John Donne



Early Life and Education

John Donne was born sometime between January 24 and June 19, 1572 in London, England to John Donne and Elizabeth. For most of his life, he remained in the country. He studied at Hart Hall in Oxford for three years, starting in 1584, then moved on to study at Cambridge for another three. He received no degree from either place, as he would have had to take the Oath of Supremacy to the Protestant Church, and he was of the Catholic faith. From 1592-1594, he studied law at Lincoln's Inn and Thavies Inn.


Donne went on expeditions to Cádiz and the Azores in 1596 and 1597. He also was a secretary to Sir Thomas Egerton, who was the Lord Keeper of England. In December of 1601, he got secretly married to Anne More, Egerton's niece, and thus ruined his reputation when they were discovered. Donne was jailed for a short time afterwards.

In some of his later religious works, such as The Pseudo-Marytr, Donne redeemed himself with his supporters. Among them was King James I, who appointed him as a priest at the Church of England in January 1615. Soon after, he became a royal chaplain, and then, on November 22, 1621, he was elected dean of St. Paul's Cathedral. He continued this role to the end of his life, when he died on March 31, 1631 in London, England.

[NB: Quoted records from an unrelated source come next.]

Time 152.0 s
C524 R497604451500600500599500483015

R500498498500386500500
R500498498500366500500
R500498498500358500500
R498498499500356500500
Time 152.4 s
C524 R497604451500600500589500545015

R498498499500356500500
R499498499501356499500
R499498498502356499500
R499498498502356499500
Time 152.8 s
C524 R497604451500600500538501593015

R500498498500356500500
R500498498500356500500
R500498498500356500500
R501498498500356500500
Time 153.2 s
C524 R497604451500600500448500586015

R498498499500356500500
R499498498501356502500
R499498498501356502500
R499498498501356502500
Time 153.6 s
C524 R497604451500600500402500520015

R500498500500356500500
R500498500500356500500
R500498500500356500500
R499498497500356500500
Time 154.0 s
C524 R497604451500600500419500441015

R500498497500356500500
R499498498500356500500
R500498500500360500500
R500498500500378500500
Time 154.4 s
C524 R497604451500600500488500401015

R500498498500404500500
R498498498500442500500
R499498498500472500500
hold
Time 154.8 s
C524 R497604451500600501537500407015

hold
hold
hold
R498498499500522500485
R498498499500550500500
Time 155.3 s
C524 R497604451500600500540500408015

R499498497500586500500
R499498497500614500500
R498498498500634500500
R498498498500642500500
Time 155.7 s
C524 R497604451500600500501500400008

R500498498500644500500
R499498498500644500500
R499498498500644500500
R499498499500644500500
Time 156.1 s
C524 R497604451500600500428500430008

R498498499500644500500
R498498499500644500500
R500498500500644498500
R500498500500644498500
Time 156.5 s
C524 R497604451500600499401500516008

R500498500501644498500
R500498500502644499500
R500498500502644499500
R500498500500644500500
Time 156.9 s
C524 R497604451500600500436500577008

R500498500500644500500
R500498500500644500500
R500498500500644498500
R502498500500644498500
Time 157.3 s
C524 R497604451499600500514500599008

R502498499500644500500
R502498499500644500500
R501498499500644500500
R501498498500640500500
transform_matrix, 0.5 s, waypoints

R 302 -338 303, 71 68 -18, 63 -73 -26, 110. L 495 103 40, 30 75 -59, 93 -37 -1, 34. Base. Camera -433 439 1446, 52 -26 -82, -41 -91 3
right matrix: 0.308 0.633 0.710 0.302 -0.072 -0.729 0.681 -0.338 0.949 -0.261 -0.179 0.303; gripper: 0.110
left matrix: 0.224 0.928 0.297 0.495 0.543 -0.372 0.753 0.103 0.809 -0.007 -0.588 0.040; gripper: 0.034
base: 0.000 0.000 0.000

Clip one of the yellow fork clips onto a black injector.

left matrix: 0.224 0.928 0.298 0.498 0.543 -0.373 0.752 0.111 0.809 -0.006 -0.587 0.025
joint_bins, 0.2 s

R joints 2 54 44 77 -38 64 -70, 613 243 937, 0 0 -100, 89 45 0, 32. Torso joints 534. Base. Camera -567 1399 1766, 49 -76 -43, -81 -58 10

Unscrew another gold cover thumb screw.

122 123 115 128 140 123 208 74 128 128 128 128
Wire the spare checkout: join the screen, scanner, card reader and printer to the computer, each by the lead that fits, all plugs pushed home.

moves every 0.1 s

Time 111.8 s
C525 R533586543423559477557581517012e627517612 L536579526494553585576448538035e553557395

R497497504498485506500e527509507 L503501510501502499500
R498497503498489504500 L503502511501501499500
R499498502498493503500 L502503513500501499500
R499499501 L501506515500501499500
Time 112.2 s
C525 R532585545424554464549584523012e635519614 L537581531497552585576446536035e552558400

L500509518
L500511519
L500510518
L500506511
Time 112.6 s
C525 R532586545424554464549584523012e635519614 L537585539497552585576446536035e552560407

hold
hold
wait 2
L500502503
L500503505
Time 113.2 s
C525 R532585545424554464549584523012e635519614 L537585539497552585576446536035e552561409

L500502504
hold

Notable Works and Achievements

Donne was a famous author, poet, and speaker from the Renaissance. Known for his witty, yet serious style, he wrote both religious and nonreligious poems, satires, elegies, epithalamia, verse letters, and sermons. Many Catholics supported him for his sermons, which supported Catholicism. Some of his most notable works are The Pseudo-Martyr, Death's Duell, Devotions upon Emergent Occasions, and The Anniversaries. The Anniversaries was one of his only works that was published during his lifetime.

Famous Work

Devotions upon Emergent Occasions

"No man is an Iland, intire of itselfe; every man is a peece of the Continent, a part of the maine; if a Clod be washed away by the Sea, Europe is the lesse, as if a Promontorie were, as well as if a Mannor of thy friends or of thine owne were ; and mans death diminishes me, because I am involved in Mankinde; And therefore never send to know for whom the bell tolls; It tolls for thee."

~John Donne in Devotions upon Emergent Occasions

About the Work

Devotions upon Emergent Occasions was published in 1624, after Donne's death. He wrote it shortly before he died. It is a series of devotional essays from the perspective of an ill man whose condition is worsening. The work is known for this unique perspective. Also, many phrases from the piece have become well known around the world. For example, the phrase "for whom the bell tolls" has been widely used in expressing the meaning of life and death.

For Whom the Bell Tolls

Ernest Hemingway used the excerpt included above to help create the title of his bestselling, 1940 novel, For Whom the Bell Tolls. The excerpt is included in the beginning of the book, which has become a bestseller and is considered a classic piece of literature.

My Perspective

This piece is interesting to me because of its old language; 'iland,' 'intire,' and 'peece' are just a few of the words that are spelled differently than they are today. In addition, I like the message of this poem. Donne expresses that what happens to one person happens to everyone else. When one person dies, not only does it affect that person's friends and family members, but it also affects society as a whole. As human beings, we are naturally social creatures, so our relationships with others are important. I think this excerpt can teach us that we should do good deeds because our actions have the power to affect others, and hence make the world a better place.

Humanism and Skepticism

Devotions upon Emergent Occasions is an example of humanism because it is about humans, and not religion or gods. Also, it presents humans as a powerful, greater force called "Mankinde."

John Donne exemplified skepticism in his later years because he questioned the differences between Catholicism and Protestantism.